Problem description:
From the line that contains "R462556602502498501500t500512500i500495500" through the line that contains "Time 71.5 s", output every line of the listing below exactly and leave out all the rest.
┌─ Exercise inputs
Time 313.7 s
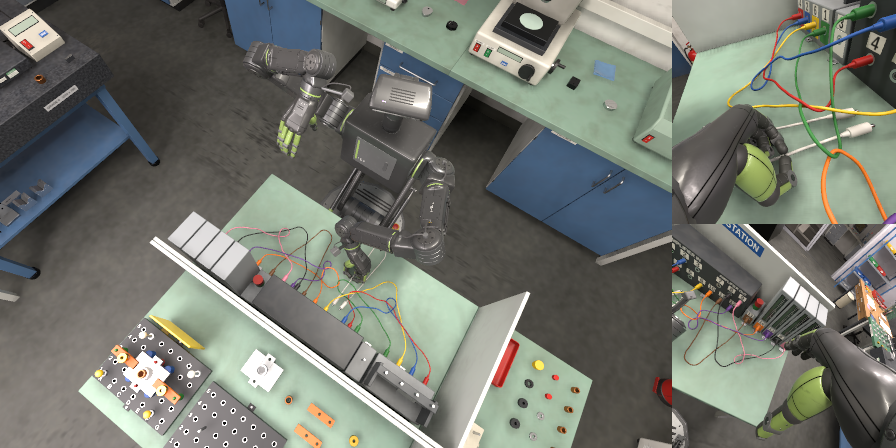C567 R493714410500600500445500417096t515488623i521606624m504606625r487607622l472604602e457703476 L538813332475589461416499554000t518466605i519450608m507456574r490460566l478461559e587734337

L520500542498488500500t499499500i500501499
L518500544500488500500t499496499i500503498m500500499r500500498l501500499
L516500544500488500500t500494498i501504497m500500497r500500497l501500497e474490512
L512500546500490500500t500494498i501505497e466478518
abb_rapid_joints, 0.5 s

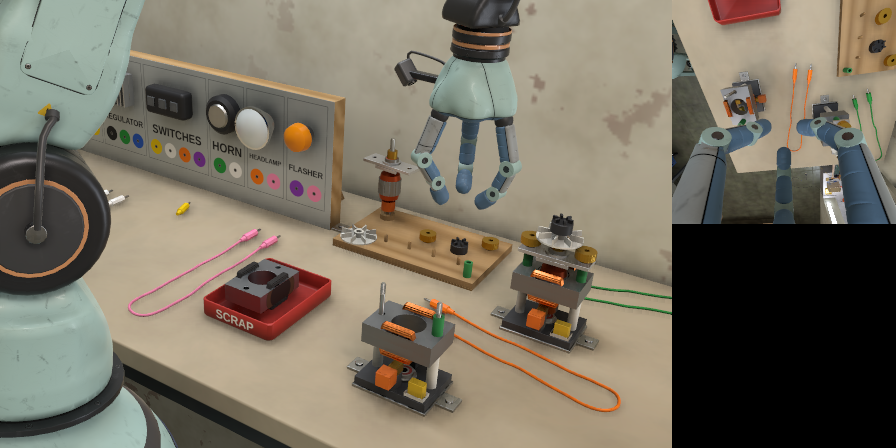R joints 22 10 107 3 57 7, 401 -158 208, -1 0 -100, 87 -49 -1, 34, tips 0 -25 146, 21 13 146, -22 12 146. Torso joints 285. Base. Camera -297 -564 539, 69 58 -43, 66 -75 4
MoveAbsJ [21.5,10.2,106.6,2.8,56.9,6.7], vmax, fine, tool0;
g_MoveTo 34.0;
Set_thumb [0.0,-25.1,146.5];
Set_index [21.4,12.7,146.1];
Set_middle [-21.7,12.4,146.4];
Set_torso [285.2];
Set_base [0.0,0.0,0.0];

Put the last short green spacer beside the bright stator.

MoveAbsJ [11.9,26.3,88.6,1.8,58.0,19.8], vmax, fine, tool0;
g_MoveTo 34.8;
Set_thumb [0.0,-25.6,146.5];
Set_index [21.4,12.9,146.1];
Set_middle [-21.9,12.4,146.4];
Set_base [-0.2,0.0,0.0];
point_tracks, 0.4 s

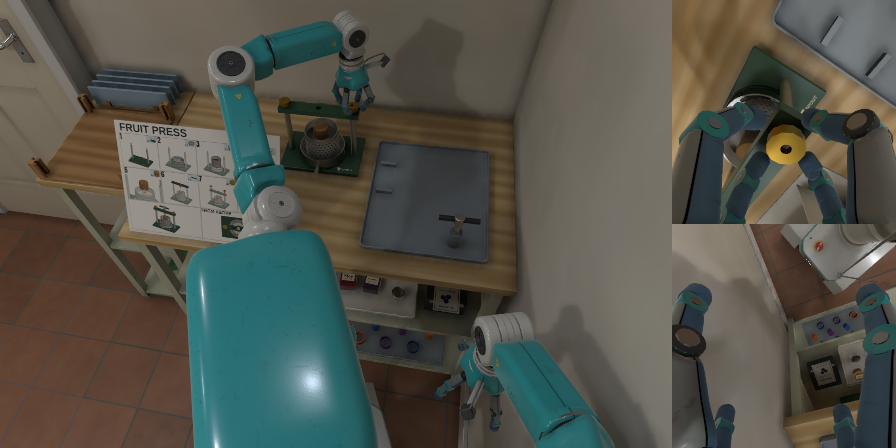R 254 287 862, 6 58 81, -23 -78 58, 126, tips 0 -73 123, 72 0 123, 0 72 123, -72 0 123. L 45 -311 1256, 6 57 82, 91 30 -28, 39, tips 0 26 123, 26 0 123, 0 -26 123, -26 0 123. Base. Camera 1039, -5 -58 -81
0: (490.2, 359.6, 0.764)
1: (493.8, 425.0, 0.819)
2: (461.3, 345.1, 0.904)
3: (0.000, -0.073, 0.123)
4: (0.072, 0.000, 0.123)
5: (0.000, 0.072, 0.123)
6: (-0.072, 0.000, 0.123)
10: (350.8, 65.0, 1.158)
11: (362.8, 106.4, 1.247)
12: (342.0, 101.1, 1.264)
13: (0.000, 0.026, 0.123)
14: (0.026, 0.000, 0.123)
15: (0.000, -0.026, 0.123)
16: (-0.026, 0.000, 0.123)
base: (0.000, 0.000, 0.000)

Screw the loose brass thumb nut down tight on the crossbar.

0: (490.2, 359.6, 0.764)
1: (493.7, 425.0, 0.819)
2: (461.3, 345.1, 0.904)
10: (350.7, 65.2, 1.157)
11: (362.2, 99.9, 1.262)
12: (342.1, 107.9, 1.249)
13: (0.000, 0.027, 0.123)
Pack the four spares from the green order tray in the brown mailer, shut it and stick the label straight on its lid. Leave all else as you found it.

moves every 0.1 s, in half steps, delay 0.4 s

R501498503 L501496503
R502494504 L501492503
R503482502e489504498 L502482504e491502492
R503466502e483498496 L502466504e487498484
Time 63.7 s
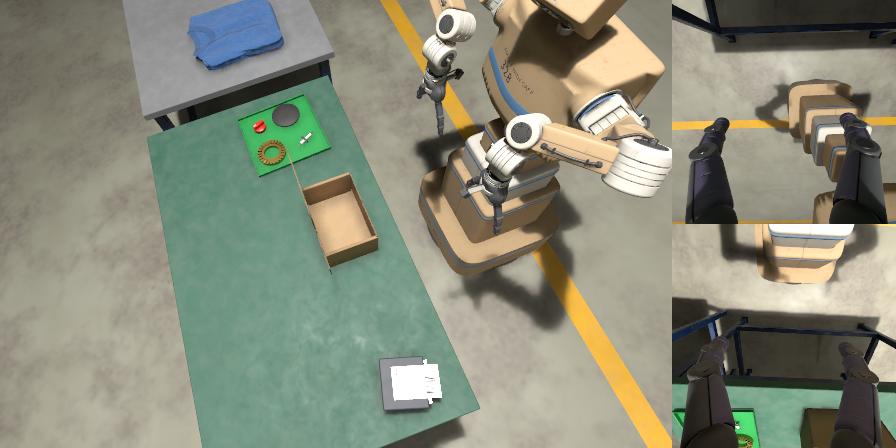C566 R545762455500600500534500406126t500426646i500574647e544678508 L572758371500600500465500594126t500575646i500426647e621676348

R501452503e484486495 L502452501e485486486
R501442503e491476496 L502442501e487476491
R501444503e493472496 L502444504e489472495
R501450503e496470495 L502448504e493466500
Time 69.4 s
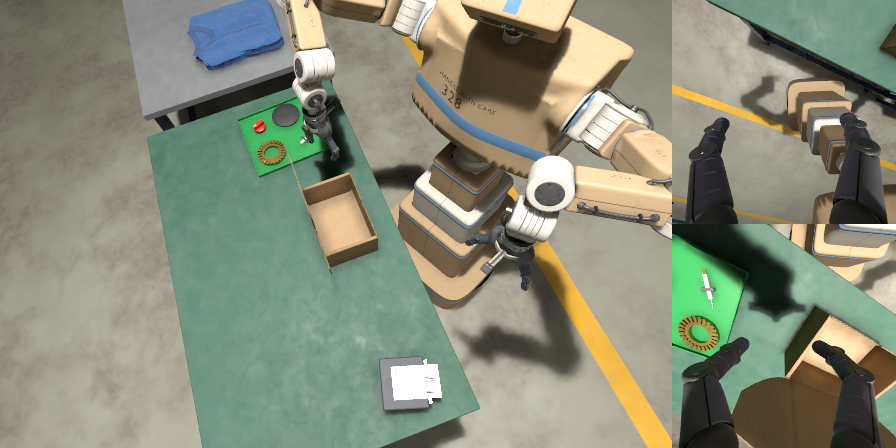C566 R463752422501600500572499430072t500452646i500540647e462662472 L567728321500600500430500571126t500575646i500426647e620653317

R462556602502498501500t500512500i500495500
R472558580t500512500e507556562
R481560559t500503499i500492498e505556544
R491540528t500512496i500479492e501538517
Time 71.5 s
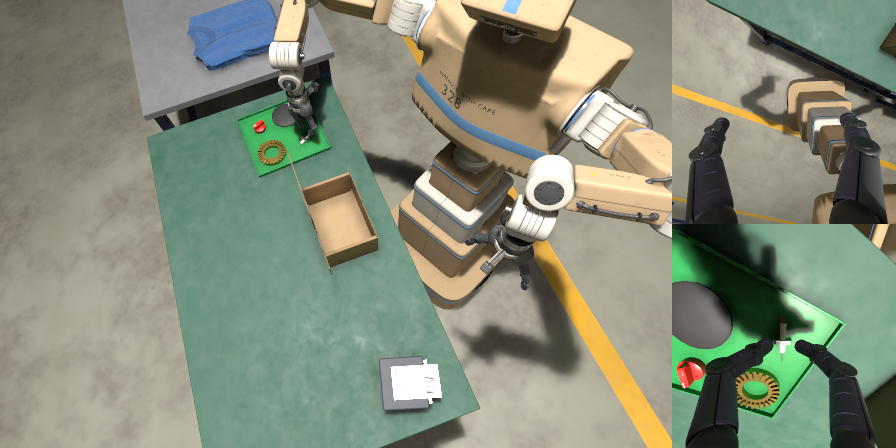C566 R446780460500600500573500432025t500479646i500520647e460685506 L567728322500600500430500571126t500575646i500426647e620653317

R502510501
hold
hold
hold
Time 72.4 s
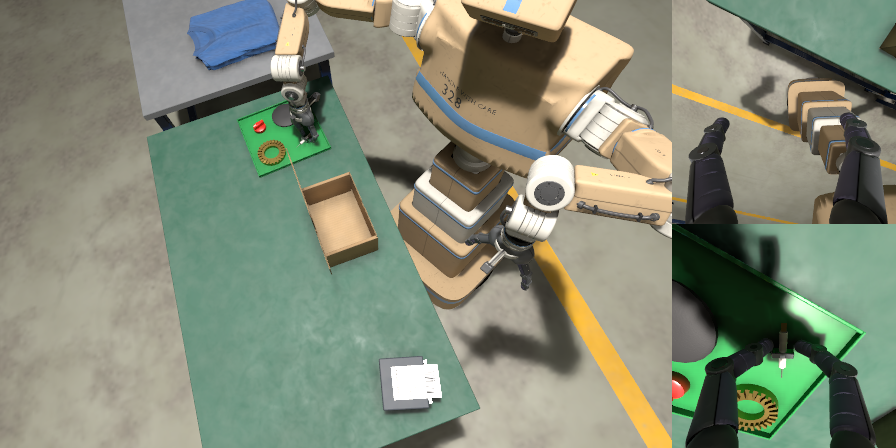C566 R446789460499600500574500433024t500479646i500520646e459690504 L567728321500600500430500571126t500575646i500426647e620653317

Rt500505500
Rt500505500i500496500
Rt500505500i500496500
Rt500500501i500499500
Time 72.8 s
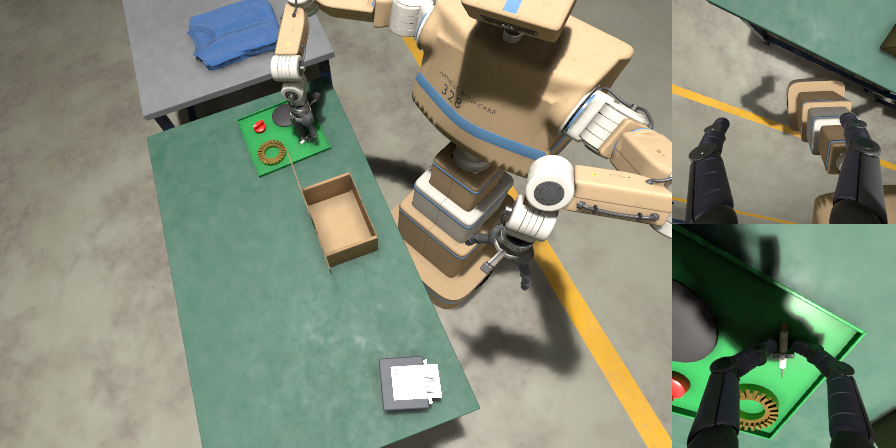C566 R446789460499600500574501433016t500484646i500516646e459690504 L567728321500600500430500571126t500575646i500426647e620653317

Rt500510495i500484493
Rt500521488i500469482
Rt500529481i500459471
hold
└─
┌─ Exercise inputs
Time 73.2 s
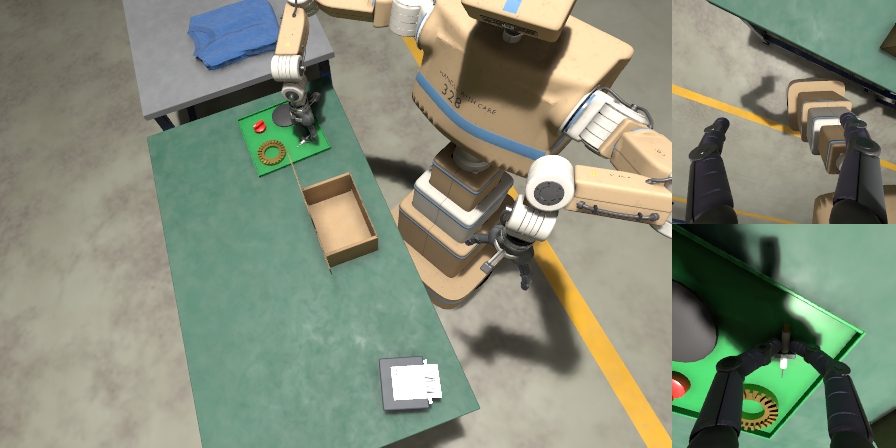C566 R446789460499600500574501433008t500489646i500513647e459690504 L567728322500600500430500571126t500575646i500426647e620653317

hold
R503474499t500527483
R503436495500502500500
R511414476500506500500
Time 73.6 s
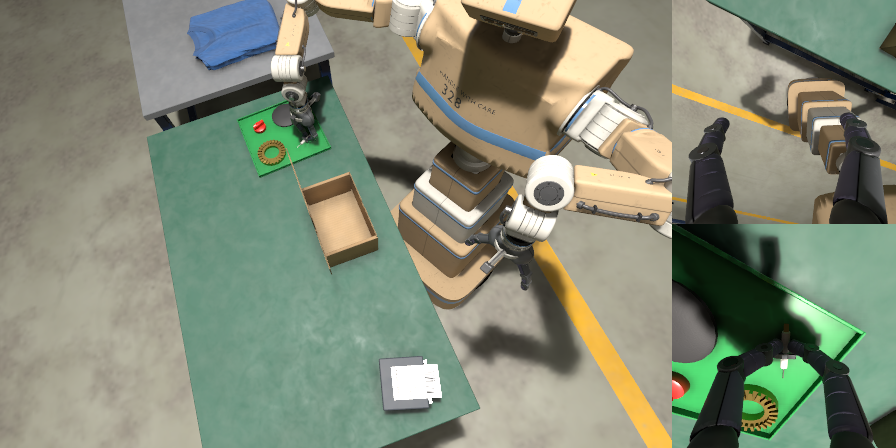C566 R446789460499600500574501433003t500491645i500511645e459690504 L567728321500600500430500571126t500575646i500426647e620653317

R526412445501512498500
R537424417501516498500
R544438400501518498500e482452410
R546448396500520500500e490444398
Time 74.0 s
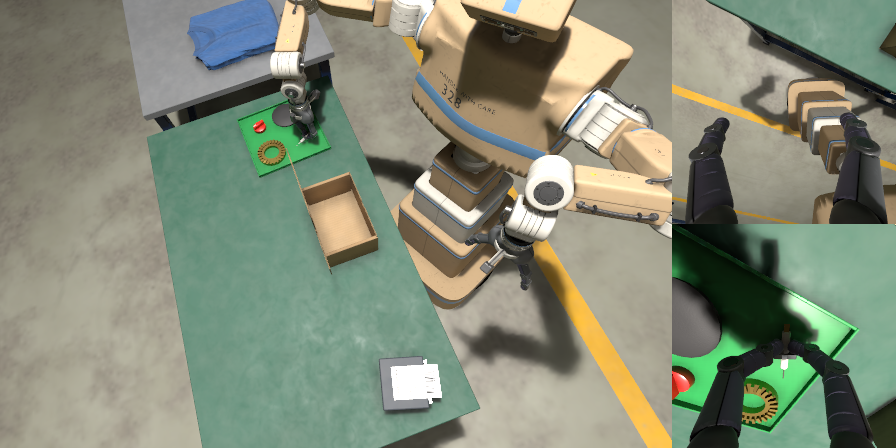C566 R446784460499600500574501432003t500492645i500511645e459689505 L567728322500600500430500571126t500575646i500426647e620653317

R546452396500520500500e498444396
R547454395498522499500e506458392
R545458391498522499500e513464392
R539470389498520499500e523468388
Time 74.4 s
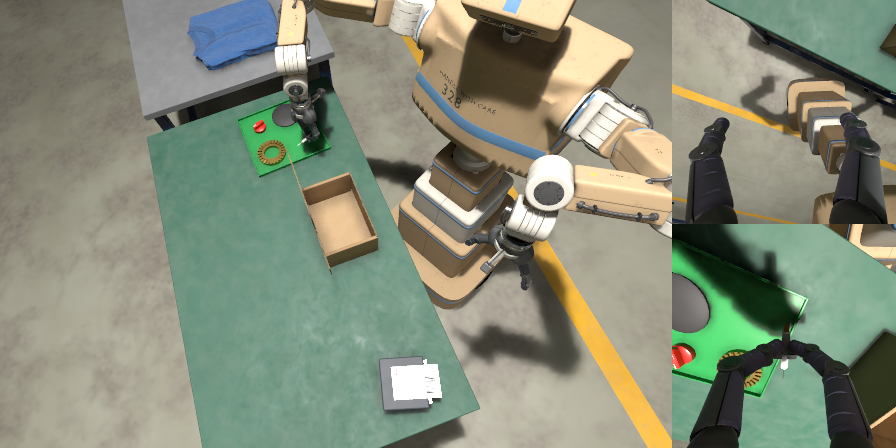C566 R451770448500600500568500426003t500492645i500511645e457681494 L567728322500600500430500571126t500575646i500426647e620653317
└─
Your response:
R462556602502498501500t500512500i500495500
R472558580t500512500e507556562
R481560559t500503499i500492498e505556544
R491540528t500512496i500479492e501538517
Time 71.5 s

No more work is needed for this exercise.